Return to Seoul

After 25 years, Freddie has returned to South Korea on a whim. This is her first time back in her birthplace since being adopted by her French parents. She doesn’t have a reason for visiting or any ties to her Korean heritage. Her spontaneity leads her out for drinks with some friends, where she exhibits her lack of knowledge of Korean customs and the language as she pours her own drink and can’t understand the scattered groups she invites into one large group for a night of drinking. On the outside, she looks like she belongs, but she knows nothing about her birthplace, she was born there but it is not home to her. With no actual plans, it is suggested to Freddie that she should find her birth parents leading her to an adoption agency. This purposeless trip turns into an exploration of a fractured identity. Writer Davy Chou constructs an intimate coming-of-age narrative about how our pasts stick with us no matter how much we repress them.

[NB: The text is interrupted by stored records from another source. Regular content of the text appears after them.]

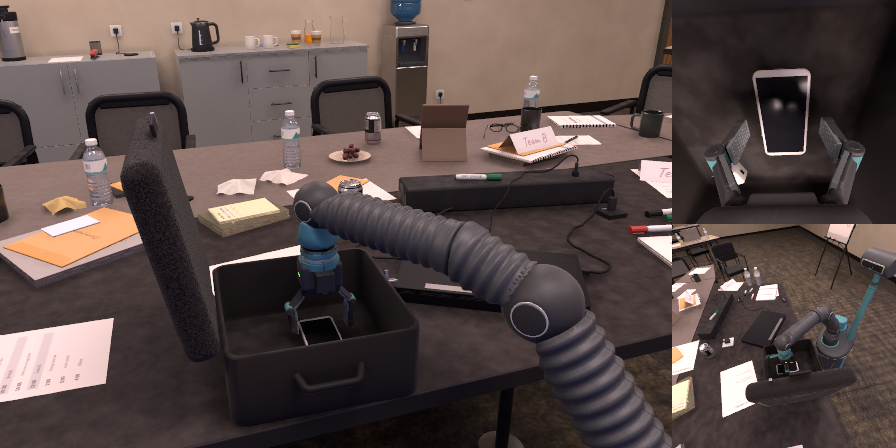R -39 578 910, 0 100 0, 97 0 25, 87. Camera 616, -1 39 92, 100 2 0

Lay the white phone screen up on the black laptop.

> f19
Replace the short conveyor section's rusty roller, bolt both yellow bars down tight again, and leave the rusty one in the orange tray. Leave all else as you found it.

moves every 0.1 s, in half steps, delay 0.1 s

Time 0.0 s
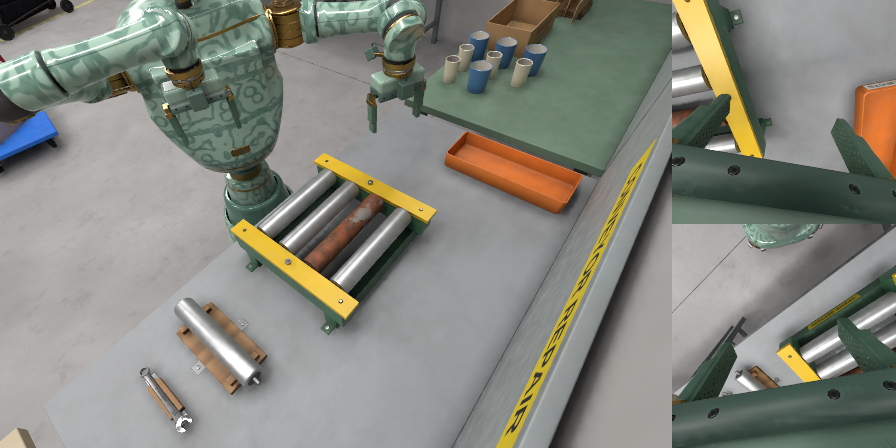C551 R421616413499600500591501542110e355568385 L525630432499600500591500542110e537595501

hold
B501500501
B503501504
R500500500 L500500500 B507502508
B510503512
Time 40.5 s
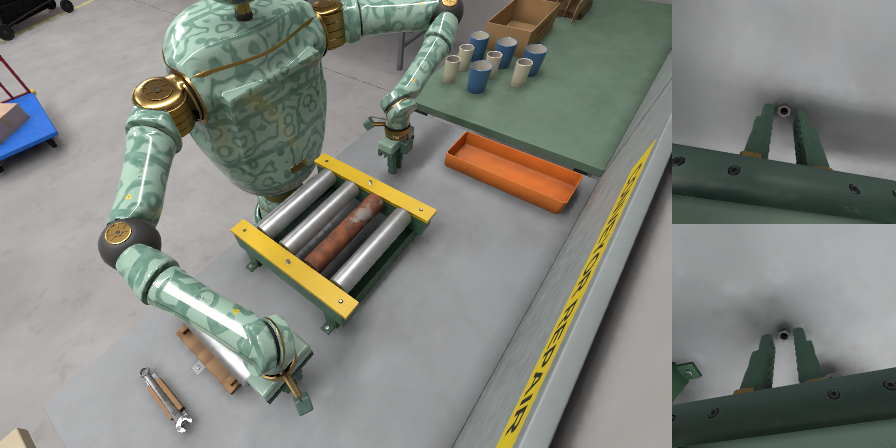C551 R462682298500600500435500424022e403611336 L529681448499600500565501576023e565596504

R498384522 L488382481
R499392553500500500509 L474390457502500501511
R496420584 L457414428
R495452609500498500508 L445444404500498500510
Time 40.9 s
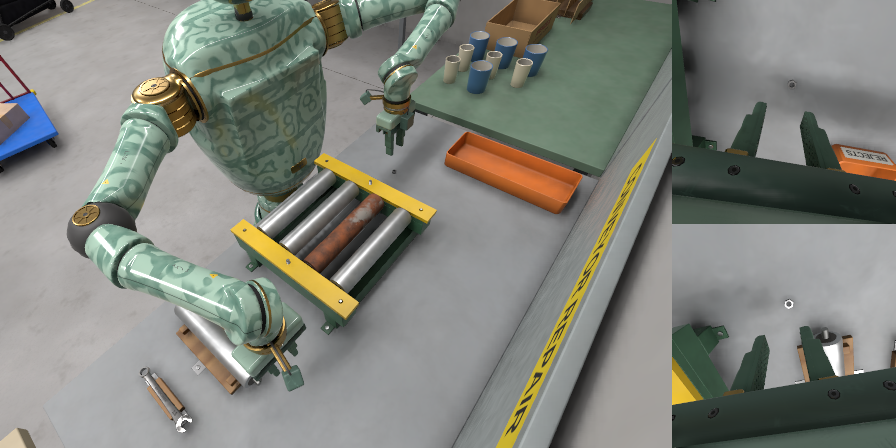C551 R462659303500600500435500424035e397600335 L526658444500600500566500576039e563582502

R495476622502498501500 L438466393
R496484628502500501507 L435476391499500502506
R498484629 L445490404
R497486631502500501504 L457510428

 The adoption agency leads her to meet her biological father who now has his own family but shows deep regret for letting Freddie go. Freddie puts up a barrier against her father’s desire to have a second chance with her moving back “home” so they can get to know each other. Even though she doesn’t take his idea seriously she finds comfort in learning where she comes from that sticks with her throughout the entire film. 

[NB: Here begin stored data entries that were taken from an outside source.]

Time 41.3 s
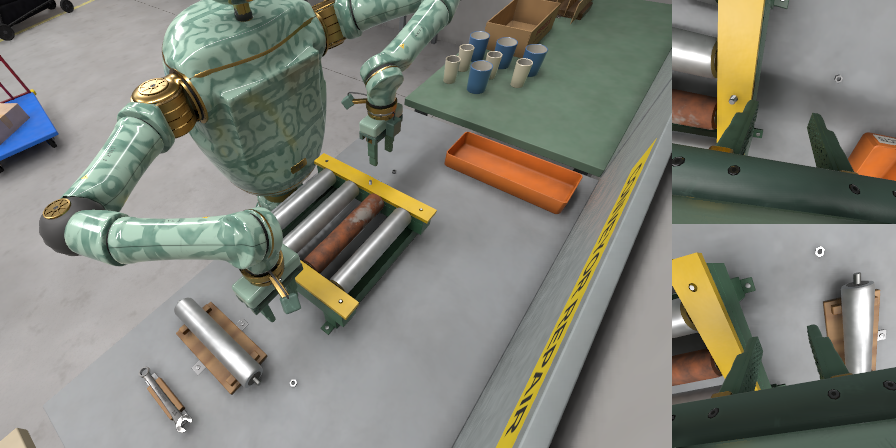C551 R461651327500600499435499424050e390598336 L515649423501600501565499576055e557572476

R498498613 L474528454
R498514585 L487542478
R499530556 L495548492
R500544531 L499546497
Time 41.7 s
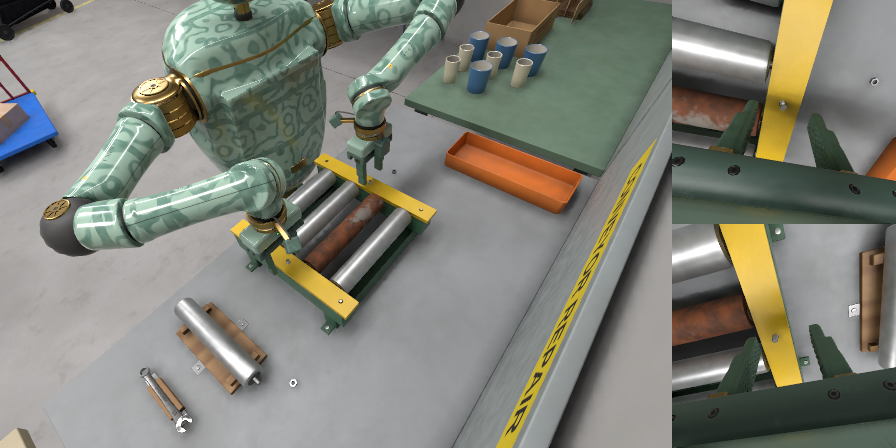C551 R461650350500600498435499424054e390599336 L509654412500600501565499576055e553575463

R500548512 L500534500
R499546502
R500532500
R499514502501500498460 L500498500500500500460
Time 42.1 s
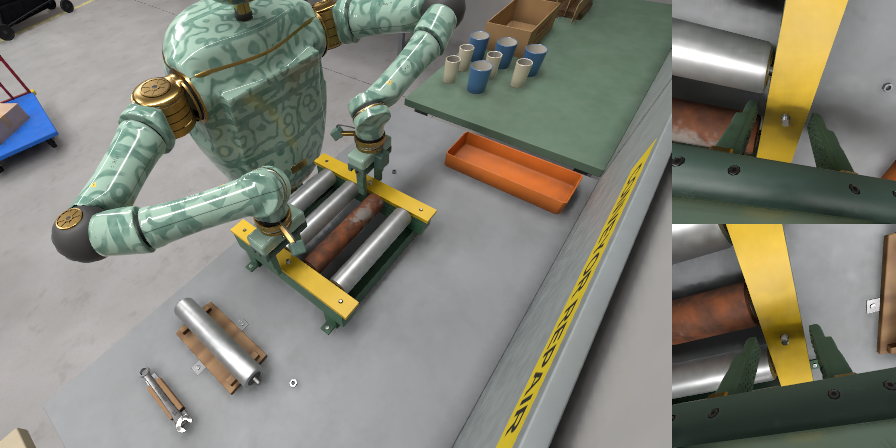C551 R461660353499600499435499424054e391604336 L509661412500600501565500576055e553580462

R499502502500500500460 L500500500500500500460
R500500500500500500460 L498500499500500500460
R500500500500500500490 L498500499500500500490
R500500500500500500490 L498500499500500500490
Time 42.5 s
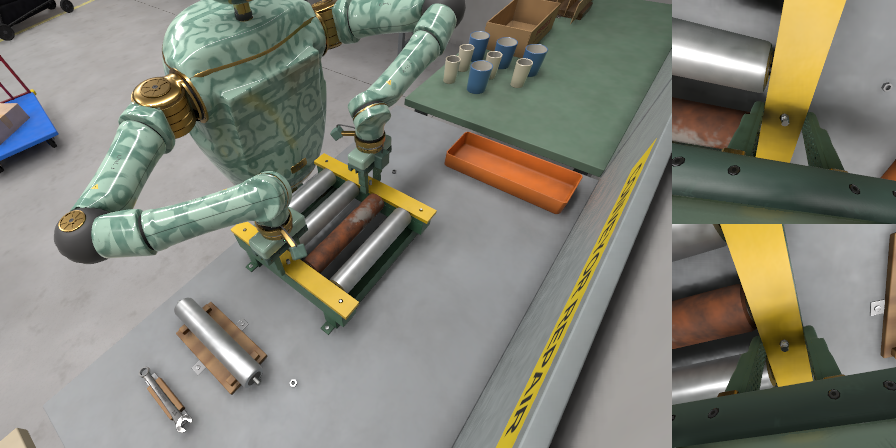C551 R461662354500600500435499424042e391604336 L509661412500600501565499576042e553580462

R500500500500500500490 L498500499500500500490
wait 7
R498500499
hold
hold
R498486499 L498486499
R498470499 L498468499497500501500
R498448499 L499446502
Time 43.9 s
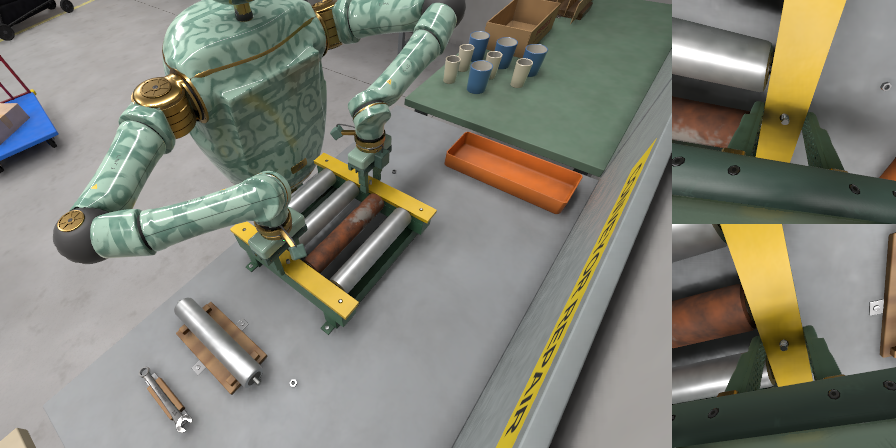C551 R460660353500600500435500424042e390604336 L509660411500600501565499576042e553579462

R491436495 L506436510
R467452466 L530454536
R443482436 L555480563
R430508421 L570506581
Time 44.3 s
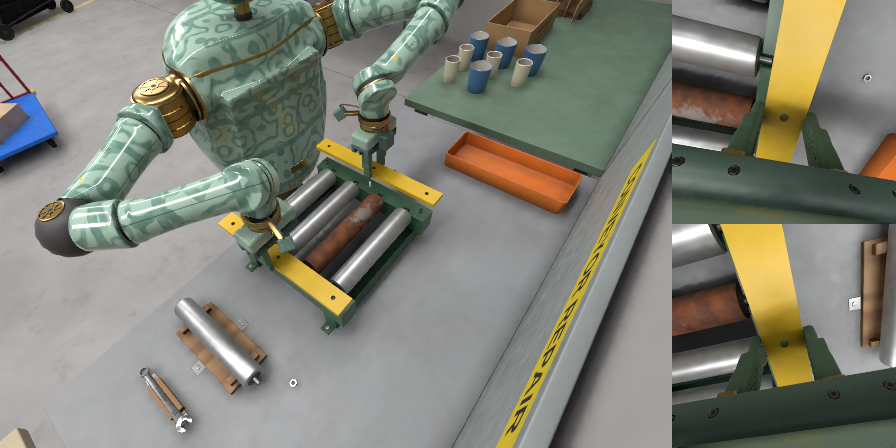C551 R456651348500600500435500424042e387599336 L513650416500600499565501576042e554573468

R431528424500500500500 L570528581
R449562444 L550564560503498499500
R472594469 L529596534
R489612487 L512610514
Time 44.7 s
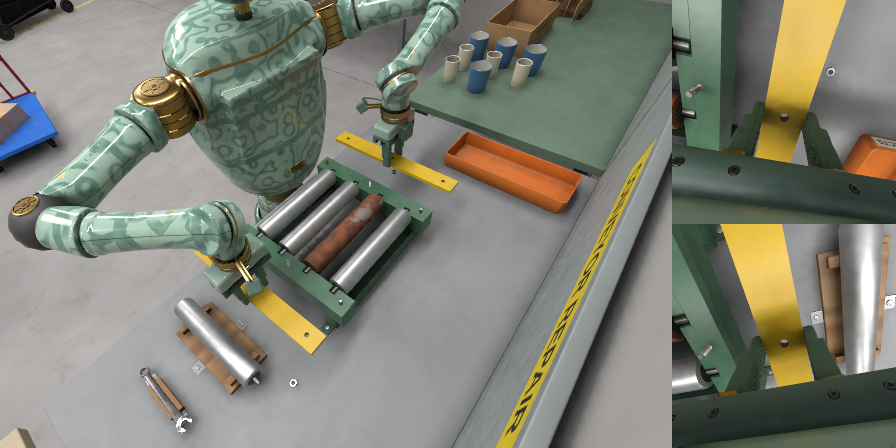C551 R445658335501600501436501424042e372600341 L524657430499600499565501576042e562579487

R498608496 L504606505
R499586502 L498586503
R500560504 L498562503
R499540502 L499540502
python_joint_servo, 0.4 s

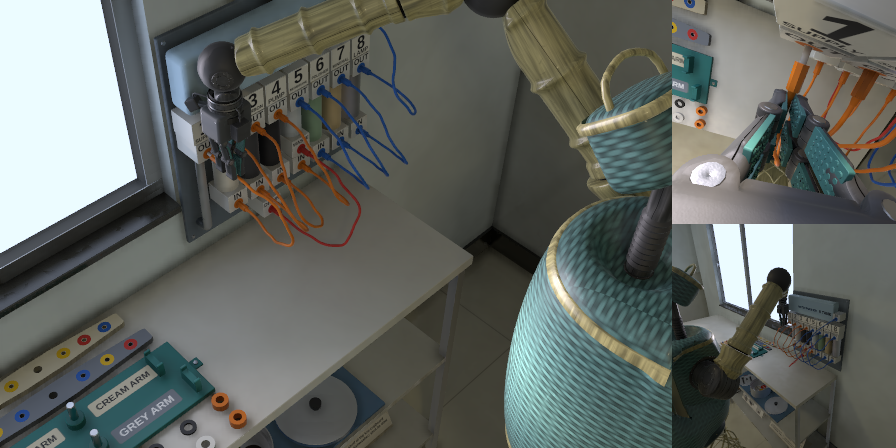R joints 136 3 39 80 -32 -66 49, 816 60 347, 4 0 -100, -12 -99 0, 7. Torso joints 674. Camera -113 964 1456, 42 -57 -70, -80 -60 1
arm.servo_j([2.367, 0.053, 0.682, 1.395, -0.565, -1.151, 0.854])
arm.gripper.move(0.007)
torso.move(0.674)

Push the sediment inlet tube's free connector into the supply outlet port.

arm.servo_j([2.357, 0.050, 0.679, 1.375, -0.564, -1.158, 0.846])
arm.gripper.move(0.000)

The script is structured into four different visits to Korea as Freddie searchs for something she can’t find. Each time Freddie is a completely different person on the outside, changing her style and job. But the outside appearances she uses as a defense mechanism differ from the vulnerability she carries inside. She knows that however many times she tries to reinvent herself she will always be the adopted girl that moved to France. In Park Ji-Min’s first role, she gives a complex performance in each variation of Freddie perfectly balancing her inside and outside desires. Park utilizes a lot of nonverbal acting to communicate her feelings to the audience as they follow her evolution in self-discovery.  

One of the visits is to celebrate her 27 birthday. She possesses a self-destructive nature as she ignores another year of her life being complete. Her behavior suggests a regret for not taking up her father’s offer and wasting two years she can no longer get back. Freddie’s behavior throughout the film suggests that she has had multiple start overs in her life to the point that it seems like a survival tactic to keep people from getting too close. She is somewhere that is home that she doesn’t see as home, so she has to try to find a place for herself in her fractured identity of being a Korean-born French woman.  

Return to Seoul is clever in showing how many lives one person can live throughout one life. This idea is shown through many characters throughout the film. Freddie’s birth father explains to her how he and her mother were different people when they gave her up all those years ago. This is a painful decision both of them live with even though they have changed since then. By the end of the film, the Freddie we have spent two hours with has completely changed from who we first met at the beginning of the film. 

Cinematographer Thomas Favel presents an alluring, beautiful Korea in multiple forms. From the dark bedrooms to the clubs, Favel photographs Korea in a way that clearly lays out why Freddie is infatuated to this place. Since there are multiple time jumps, the editing and cinematography are perfectly in sync to maintain a common thread and linear timeline that is easy to follow along Freddie’s journey. 

Return to Seoul is a mesmerizing film about fractured identity featuring a versatile performance from Park and a layered script from Chou.